On 15-Apr-15 11:10 AM, Minh Hon Chau wrote:
> Hi Praveen,
>
> I'm trying to reproduce #309 also. At the time fault happens during
> standby assignment that escalated to nodeFailover, the SU on the other
> node has already done active assignment. So I see the code inside "if
> (all_assignments_done(a_susi->su)) {" always runs
>
> ------------------------------------------------------------------------
>
> /* the SI relationships to the SU is quiesced assigned and the
> * other SU is being modified to Active. If this
> * SU admin is shutdown change to LOCK. If this SU switch state
> * is true change to false. Remove the SU from operation list.
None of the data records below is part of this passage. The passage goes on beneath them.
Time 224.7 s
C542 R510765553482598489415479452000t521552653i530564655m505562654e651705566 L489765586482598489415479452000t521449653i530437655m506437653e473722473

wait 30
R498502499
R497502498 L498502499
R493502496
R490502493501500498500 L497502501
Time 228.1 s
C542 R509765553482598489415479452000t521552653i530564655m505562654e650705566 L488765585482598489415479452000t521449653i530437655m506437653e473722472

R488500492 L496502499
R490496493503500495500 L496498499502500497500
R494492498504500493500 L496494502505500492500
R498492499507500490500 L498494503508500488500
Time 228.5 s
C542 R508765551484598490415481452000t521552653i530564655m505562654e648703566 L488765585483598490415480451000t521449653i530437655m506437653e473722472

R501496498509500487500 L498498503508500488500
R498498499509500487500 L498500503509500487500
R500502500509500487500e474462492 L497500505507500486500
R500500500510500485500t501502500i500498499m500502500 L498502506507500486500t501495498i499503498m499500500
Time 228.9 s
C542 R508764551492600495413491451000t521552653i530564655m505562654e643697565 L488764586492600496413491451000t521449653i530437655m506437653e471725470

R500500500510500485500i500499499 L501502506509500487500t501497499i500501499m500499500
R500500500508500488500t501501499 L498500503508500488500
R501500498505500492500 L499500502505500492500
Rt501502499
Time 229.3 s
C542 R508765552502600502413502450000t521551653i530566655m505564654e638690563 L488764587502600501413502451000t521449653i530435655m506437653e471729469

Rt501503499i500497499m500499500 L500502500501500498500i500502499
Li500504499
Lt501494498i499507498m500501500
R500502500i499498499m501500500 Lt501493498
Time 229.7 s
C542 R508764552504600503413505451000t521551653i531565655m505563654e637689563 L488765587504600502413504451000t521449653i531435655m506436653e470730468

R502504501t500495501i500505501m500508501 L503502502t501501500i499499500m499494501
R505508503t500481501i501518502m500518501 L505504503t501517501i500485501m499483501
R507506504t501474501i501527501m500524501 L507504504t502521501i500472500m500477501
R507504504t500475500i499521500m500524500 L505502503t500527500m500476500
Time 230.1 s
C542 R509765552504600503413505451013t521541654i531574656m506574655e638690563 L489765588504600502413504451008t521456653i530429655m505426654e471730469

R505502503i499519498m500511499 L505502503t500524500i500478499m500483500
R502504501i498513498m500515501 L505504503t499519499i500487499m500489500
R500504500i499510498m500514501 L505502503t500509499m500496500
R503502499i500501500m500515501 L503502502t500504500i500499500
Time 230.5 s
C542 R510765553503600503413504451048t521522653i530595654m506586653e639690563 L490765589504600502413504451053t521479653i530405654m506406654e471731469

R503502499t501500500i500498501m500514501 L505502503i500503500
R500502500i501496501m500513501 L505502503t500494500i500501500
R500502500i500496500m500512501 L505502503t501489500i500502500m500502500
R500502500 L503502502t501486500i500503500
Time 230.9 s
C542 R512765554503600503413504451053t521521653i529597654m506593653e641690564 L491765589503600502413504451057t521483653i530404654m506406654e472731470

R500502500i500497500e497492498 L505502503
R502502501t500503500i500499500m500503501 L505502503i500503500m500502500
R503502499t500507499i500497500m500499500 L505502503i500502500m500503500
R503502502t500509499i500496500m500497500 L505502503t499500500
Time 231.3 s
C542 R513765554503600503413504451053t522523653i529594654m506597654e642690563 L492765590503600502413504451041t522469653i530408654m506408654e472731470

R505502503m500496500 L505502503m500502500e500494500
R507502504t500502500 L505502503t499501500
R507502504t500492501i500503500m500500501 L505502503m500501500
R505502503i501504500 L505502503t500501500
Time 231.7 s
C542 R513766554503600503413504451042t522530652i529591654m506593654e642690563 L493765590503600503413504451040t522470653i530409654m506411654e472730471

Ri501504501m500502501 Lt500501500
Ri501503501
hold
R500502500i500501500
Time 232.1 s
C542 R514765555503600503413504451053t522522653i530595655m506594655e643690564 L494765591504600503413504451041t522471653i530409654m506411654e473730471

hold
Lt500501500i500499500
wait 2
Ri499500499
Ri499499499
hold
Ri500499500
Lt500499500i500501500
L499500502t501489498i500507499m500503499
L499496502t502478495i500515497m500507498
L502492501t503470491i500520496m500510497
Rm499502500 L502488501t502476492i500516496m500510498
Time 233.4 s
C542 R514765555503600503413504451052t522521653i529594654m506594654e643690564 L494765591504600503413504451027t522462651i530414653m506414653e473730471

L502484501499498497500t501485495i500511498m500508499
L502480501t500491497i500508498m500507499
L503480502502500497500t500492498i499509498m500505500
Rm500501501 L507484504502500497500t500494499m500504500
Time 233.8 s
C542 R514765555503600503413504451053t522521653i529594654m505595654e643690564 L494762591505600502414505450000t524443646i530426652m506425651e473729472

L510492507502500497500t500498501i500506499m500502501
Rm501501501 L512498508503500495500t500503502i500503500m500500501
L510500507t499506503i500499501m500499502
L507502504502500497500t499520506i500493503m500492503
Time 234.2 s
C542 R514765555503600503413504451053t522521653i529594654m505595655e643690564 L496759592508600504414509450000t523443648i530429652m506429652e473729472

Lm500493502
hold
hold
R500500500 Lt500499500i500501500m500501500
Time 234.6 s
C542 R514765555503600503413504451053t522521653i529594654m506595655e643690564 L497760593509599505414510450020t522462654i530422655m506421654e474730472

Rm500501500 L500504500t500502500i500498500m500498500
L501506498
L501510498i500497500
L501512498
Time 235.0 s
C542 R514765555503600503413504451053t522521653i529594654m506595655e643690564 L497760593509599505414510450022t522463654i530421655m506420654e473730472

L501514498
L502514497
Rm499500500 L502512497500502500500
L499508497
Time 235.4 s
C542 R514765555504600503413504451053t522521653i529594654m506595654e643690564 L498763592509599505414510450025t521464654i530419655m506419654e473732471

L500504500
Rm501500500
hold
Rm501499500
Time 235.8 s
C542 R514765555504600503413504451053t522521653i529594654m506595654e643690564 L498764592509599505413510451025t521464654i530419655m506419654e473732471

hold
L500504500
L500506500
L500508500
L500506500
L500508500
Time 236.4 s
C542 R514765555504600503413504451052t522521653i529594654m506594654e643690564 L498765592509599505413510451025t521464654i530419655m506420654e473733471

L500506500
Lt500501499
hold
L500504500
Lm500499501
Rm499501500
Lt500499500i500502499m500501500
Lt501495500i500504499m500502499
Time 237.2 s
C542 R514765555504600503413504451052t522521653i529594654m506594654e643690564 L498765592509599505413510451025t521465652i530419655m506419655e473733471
> * Add that SU to the operation list . Change state to
> * SG_realign state. Free all the SI assignments to this SU.
> */
>
> if (all_assignments_done(a_susi->su)) {
> /* Since Act assignment is completely done, so
> we don't expect any response from Act su. */
> avd_sg_su_oper_list_del(cb, su, false);
> su->delete_all_susis();
> su->set_su_switch(AVSV_SI_TOGGLE_STABLE);
> m_AVD_SET_SG_FSM(cb, (su->sg_of_su), AVD_SG_FSM_STABLE);
> /*As sg is stable, screen for si dependencies and take action on
> whole sg*/
> avd_sidep_update_si_dep_state_for_all_sis(su->sg_of_su);
> avd_sidep_sg_take_action(su->sg_of_su);
> } else {
>
> ------------------------------------------------------------------------
>
> If I understand correctly, the active su assignment on the other node
> must be done before amfd starts sending standby assignment to the
> quiesced su. Can you share the steps to reproduce #309?
>
Steps for reprodcing #309 are given in the ticket itself. These are:
"
perform si-swap operation on SI1. SU1(on pl3) which was active and was
receiving standby, rejected the standby assginment.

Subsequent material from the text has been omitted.